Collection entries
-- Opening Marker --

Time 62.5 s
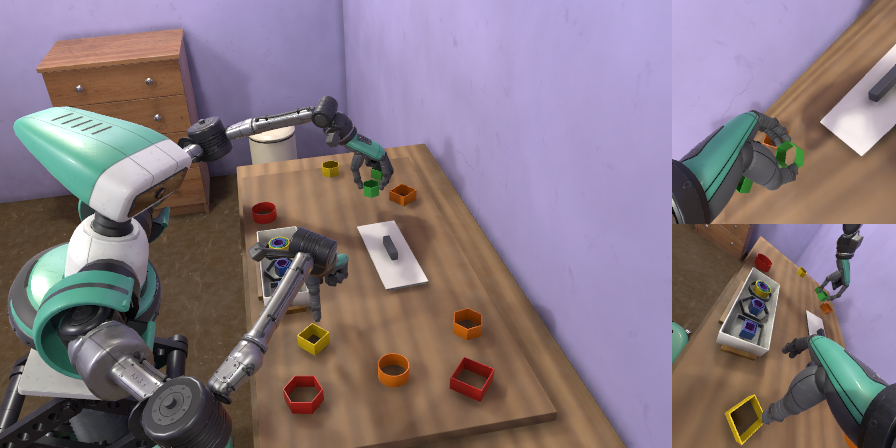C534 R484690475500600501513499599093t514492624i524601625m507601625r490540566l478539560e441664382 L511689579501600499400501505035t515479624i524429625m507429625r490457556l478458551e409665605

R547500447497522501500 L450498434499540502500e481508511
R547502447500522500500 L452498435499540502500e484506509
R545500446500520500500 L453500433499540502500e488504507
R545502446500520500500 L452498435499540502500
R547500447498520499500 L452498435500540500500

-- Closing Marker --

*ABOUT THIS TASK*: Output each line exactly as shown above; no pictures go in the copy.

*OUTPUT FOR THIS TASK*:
Time 62.5 s
C534 R484690475500600501513499599093t514492624i524601625m507601625r490540566l478539560e441664382 L511689579501600499400501505035t515479624i524429625m507429625r490457556l478458551e409665605

R547500447497522501500 L450498434499540502500e481508511
R547502447500522500500 L452498435499540502500e484506509
R545500446500520500500 L453500433499540502500e488504507
R545502446500520500500 L452498435499540502500
R547500447498520499500 L452498435500540500500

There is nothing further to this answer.